Not so long ago, I travelled from Berlin to Prague and happened to share a compartment with two young English-speaking women. The train had just crossed the German–Czech border and my fellow passengers started to prepare for the next stop on their trip around Europe. “Look, there is a museum of communism!”, one of them exclaimed, while looking at the tourist platform Tripadvisor on her smartphone. Their subsequent conversation concluded with a definitive decision to go and have a look. It was then that I realized that I might see them again, or other backpackers like them, at the Museum of Communism. This private museum, which had been in operation for almost two decades, was also on my agenda for the semester break in Prague. However, the purpose of my visit was quite different from that of my fellow travellers. Rather than following Tripadvisor’s suggestions, I wanted to find out why it had never occurred to me, a Czech student of contemporary history and a person interested in museums, to visit the only exhibition that is dedicated to the period of communist party rule in Czechoslovakia. Why is it that, according to official statistics, one of the most visited museums in Prague attracts mainly international tourists and is basically ignored by the Czech population?
The following analysis of the Museum of Communism and its permanent exhibition is an attempt to answer these questions. It recapitulates the museum’s founding history and refers to three aspects of the museum: the private character of the institution, its target audience and the visual depiction of the life under communist party rule. This focus should highlight the specific position of the Museum of Communism among other domestic institutions.
It may seem ironic that the creation of the first museum dedicated to the period when Czechs were ruled by the Communist Party was the result of private entrepreneurship. Indeed, the Museum of Communism was established in 2001 by the American businessman Glenn Spicker, and this was possible only thanks to the transformed Czech economy and with Western capital. As the Guardian journalist Kate Connelly observed at the time, this was “the anti-capitalist era … turned into a free market commodity”. Spicker had moved to Europe in the mid-1980s – first to England, then to West Germany where he studied and travelled around the divided country. After the wall came down in 1989, the young traveller moved to the other side of what had been the Iron Curtain and settled in Prague. Without having any concrete business plan, the American was determined to make use of the new opportunities offered by the nascent capitalism in post-communist Czechia. His first enterprise was a jazz club called U malého Glenna (Little Glenn’s) and it was followed by a chain of restaurants called Bohemia Bagel. However, at some point, as Spicker confessed in a 2015 interview for Radio Prague, he was tired of the restaurant business and tempted to find a new gap in the market.
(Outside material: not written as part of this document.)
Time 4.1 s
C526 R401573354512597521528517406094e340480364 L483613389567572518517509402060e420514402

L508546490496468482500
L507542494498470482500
When asked about how he came up with the idea to create the Museum of Communism, Spicker relayed how he kept wondering what Prague was missing and what experience people lacked. As a historically interested former student of international relations, he gained the impression that twelve years after the Velvet Revolution, Czech society tended to neglect its communist past. In a CNN report from 2009, later posted on the CNN YouTube channel, Spicker claimed that “Czechs don’t talk about it” and that there was little interest for a museum dedicated to this period. This alleged lack of public discussion about the recent past, along with an ever growing number of tourists in the Czech capital, eventually brought the Prague-based American to the conclusion that a museum of communism “would be a great idea which will work.”
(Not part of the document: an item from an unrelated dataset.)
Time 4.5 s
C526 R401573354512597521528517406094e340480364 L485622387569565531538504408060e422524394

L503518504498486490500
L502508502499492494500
The original location of the newly founded Museum of Communism was characteristic for the transformation of Prague’s historical core into a city centre of ‘Western standards’. Situatedin the former ballroom of the baroque eighteenth century Savarin Palace, along the former medieval city wall, the museum was part of the now busy shopping street Na Příkopě. Being within walking distance to Wenceslas Square, which is the site of some of the most significant demonstrations against the communist regime in November 1989, was rather coincidental. Somewhat ironically, again, the new Museum of Communism shared a floor with a casino, a McDonald’s is nearby. In Savarin Palace, a symbol of cultural heritage, the commodified communist past and a symbol of globalization coincided.
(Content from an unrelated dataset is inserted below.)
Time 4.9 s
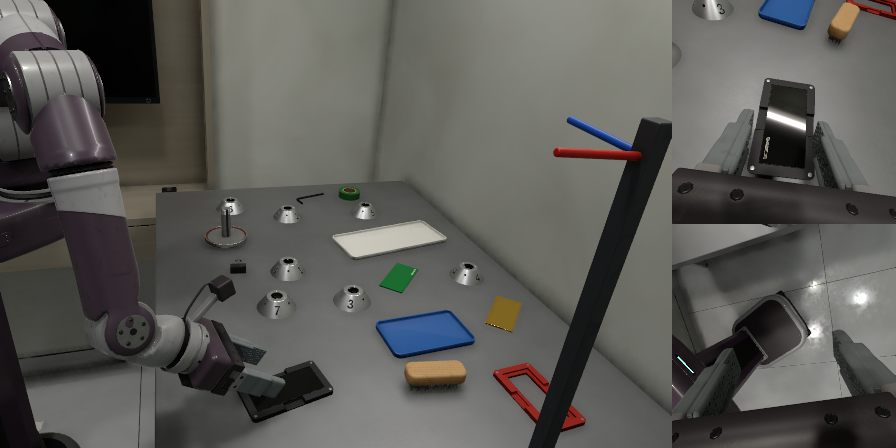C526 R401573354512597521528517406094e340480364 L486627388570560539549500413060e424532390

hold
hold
The exhibition in Spicker’s Museum of Communism is assembled from his own personal collection of more than 1,000 items. He spent several months (and altogether $28,000) roaming through flea markets and junk shops looking for remnants of the past which the locals “would just throw out”, as he put it. The ‘treasures’ he found were going to become part of his next business enterprise: there was a plough from a collectivized farm, border checkpoint machine guns, anti-American posters, chemical-warfare protection suits, and statues of Lenin and Marx. The exhibition eventually also displayed a recreated interrogation room, a classroom decorated with Soviet and Czechoslovak flags and a half-empty shop with just two types of tinned food. This was an attempt to “reconstruct what life was really like” in Czechoslovakia “under communism’s shadow from 1945 to 1989”. However a video, taken by a visitor in 2017, shows that rather than a plausible illustration of everyday life before 1989, the museum situated in the confined spaces of Savarin Palace resembled more a cabinet of communist curiosities.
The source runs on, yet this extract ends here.